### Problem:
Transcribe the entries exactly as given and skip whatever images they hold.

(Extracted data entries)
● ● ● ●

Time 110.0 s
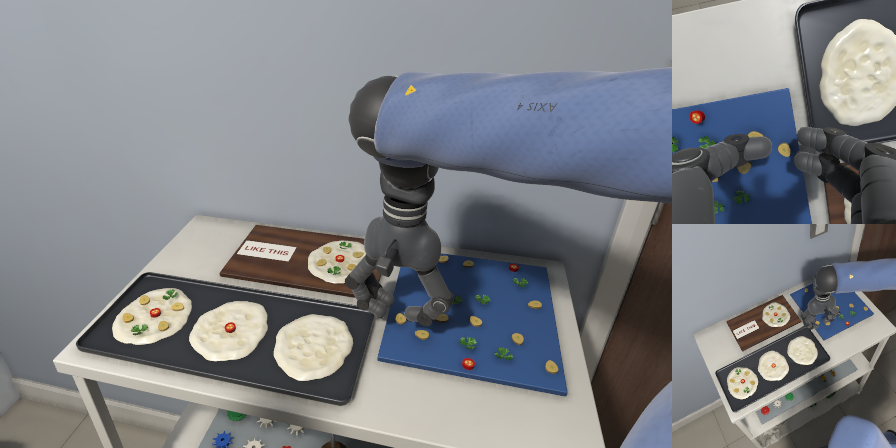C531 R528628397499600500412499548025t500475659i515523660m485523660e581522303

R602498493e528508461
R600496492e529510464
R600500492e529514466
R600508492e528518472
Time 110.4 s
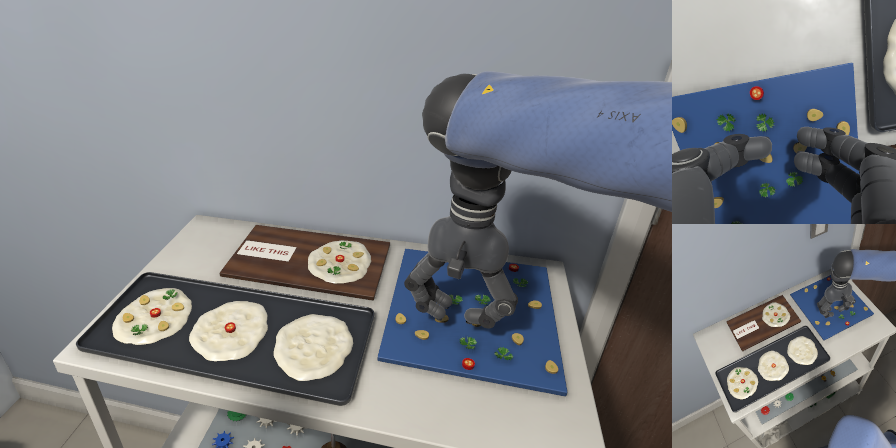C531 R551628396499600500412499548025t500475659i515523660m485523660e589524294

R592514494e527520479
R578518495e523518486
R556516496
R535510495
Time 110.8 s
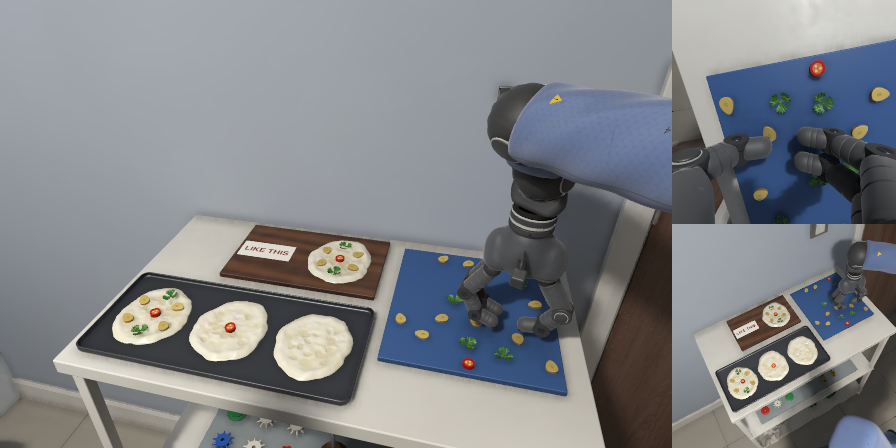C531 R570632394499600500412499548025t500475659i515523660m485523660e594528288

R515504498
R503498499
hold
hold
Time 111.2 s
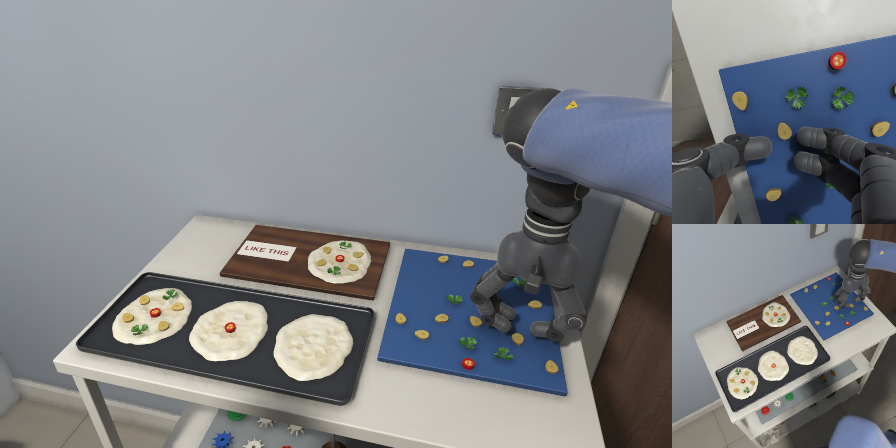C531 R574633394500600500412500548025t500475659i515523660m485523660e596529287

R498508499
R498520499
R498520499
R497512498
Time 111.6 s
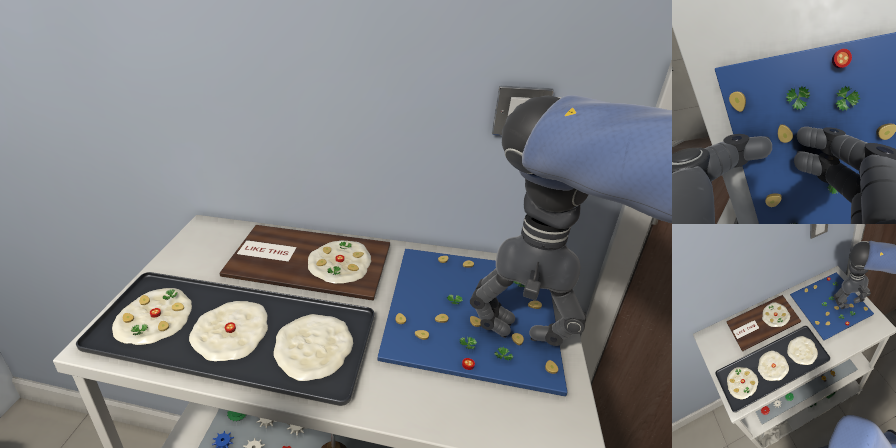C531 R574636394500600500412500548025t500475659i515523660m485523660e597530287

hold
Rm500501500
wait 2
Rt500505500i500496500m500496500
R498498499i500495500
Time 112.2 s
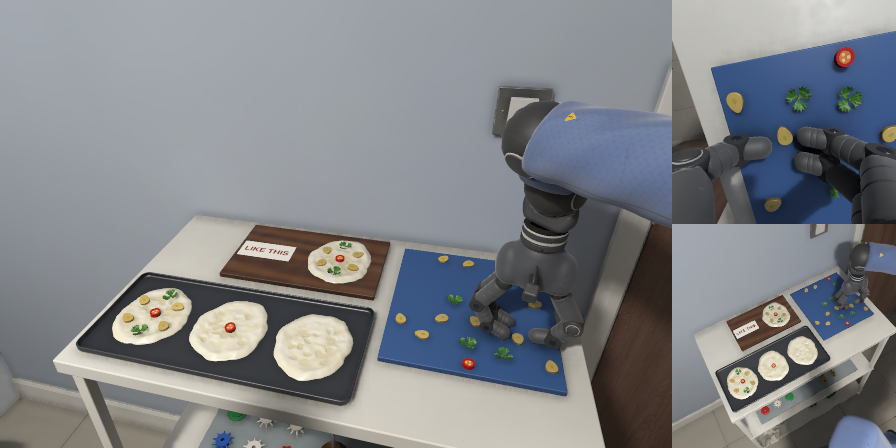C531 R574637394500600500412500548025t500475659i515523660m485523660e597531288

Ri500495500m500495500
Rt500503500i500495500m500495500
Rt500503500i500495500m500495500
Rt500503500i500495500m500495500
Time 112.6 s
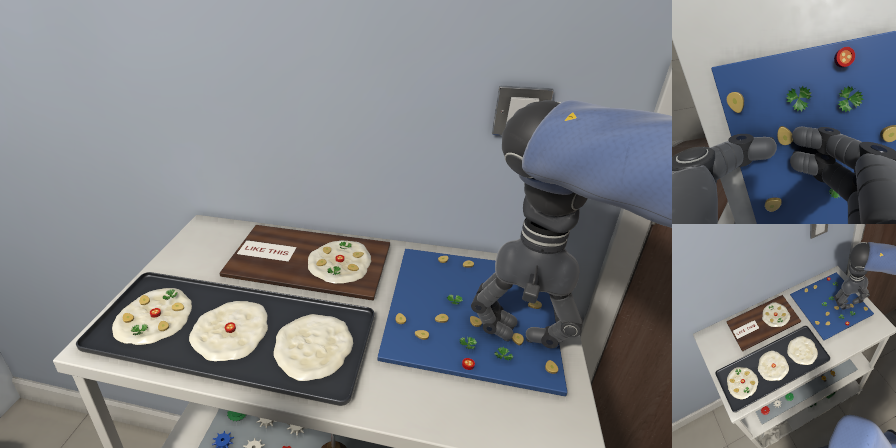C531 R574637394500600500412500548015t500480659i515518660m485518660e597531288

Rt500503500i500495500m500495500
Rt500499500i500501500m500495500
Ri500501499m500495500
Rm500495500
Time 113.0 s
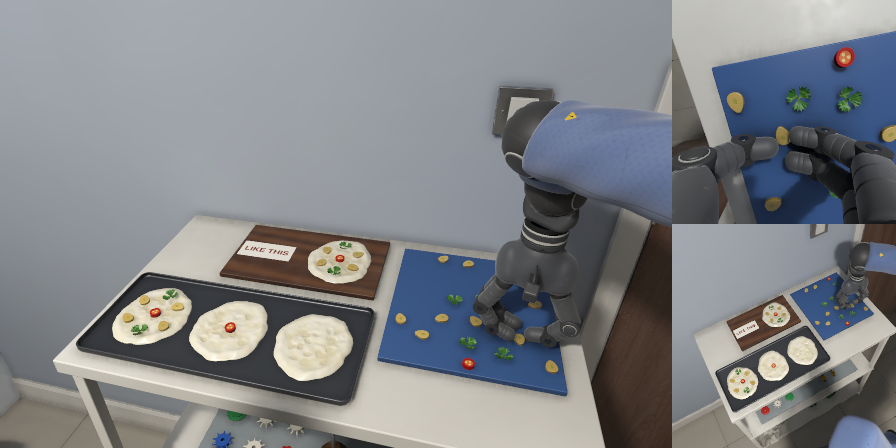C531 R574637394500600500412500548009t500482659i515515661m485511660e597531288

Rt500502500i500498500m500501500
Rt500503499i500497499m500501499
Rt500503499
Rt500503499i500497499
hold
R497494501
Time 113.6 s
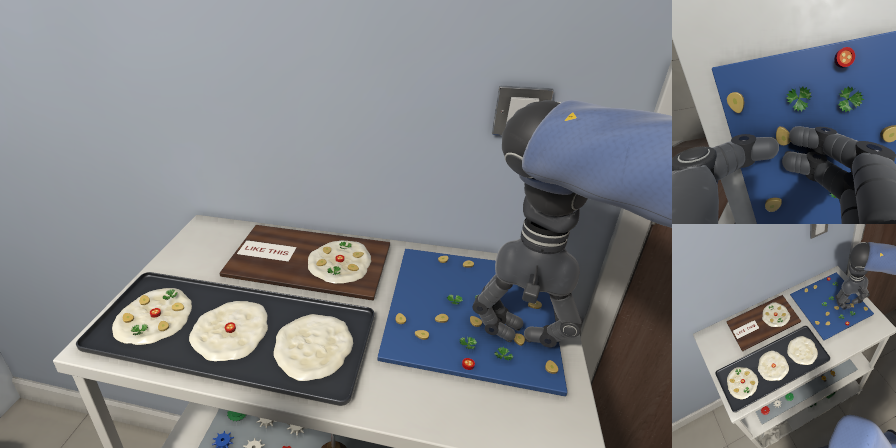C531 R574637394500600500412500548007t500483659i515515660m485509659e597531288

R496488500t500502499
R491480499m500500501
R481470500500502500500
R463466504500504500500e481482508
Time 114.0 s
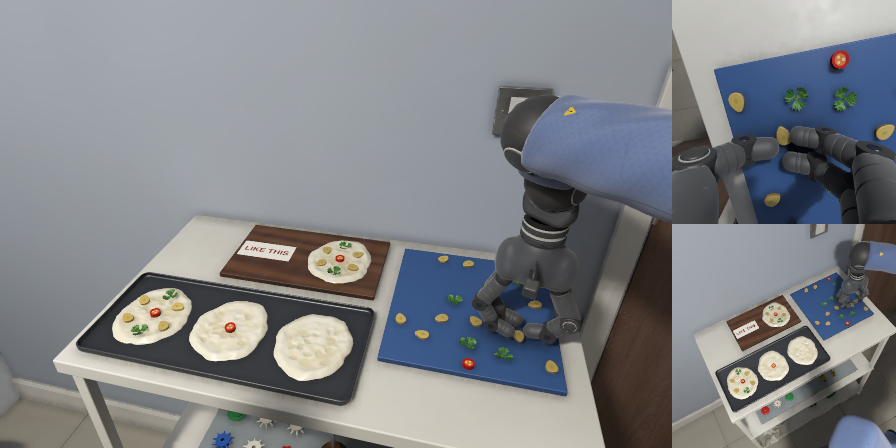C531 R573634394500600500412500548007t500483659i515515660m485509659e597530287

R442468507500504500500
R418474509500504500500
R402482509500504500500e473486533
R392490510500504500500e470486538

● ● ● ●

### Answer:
Time 110.0 s
C531 R528628397499600500412499548025t500475659i515523660m485523660e581522303

R602498493e528508461
R600496492e529510464
R600500492e529514466
R600508492e528518472
Time 110.4 s
C531 R551628396499600500412499548025t500475659i515523660m485523660e589524294

R592514494e527520479
R578518495e523518486
R556516496
R535510495
Time 110.8 s
C531 R570632394499600500412499548025t500475659i515523660m485523660e594528288

R515504498
R503498499
hold
hold
Time 111.2 s
C531 R574633394500600500412500548025t500475659i515523660m485523660e596529287

R498508499
R498520499
R498520499
R497512498
Time 111.6 s
C531 R574636394500600500412500548025t500475659i515523660m485523660e597530287

hold
Rm500501500
wait 2
Rt500505500i500496500m500496500
R498498499i500495500
Time 112.2 s
C531 R574637394500600500412500548025t500475659i515523660m485523660e597531288

Ri500495500m500495500
Rt500503500i500495500m500495500
Rt500503500i500495500m500495500
Rt500503500i500495500m500495500
Time 112.6 s
C531 R574637394500600500412500548015t500480659i515518660m485518660e597531288

Rt500503500i500495500m500495500
Rt500499500i500501500m500495500
Ri500501499m500495500
Rm500495500
Time 113.0 s
C531 R574637394500600500412500548009t500482659i515515661m485511660e597531288

Rt500502500i500498500m500501500
Rt500503499i500497499m500501499
Rt500503499
Rt500503499i500497499
hold
R497494501
Time 113.6 s
C531 R574637394500600500412500548007t500483659i515515660m485509659e597531288

R496488500t500502499
R491480499m500500501
R481470500500502500500
R463466504500504500500e481482508
Time 114.0 s
C531 R573634394500600500412500548007t500483659i515515660m485509659e597530287

R442468507500504500500
R418474509500504500500
R402482509500504500500e473486533
R392490510500504500500e470486538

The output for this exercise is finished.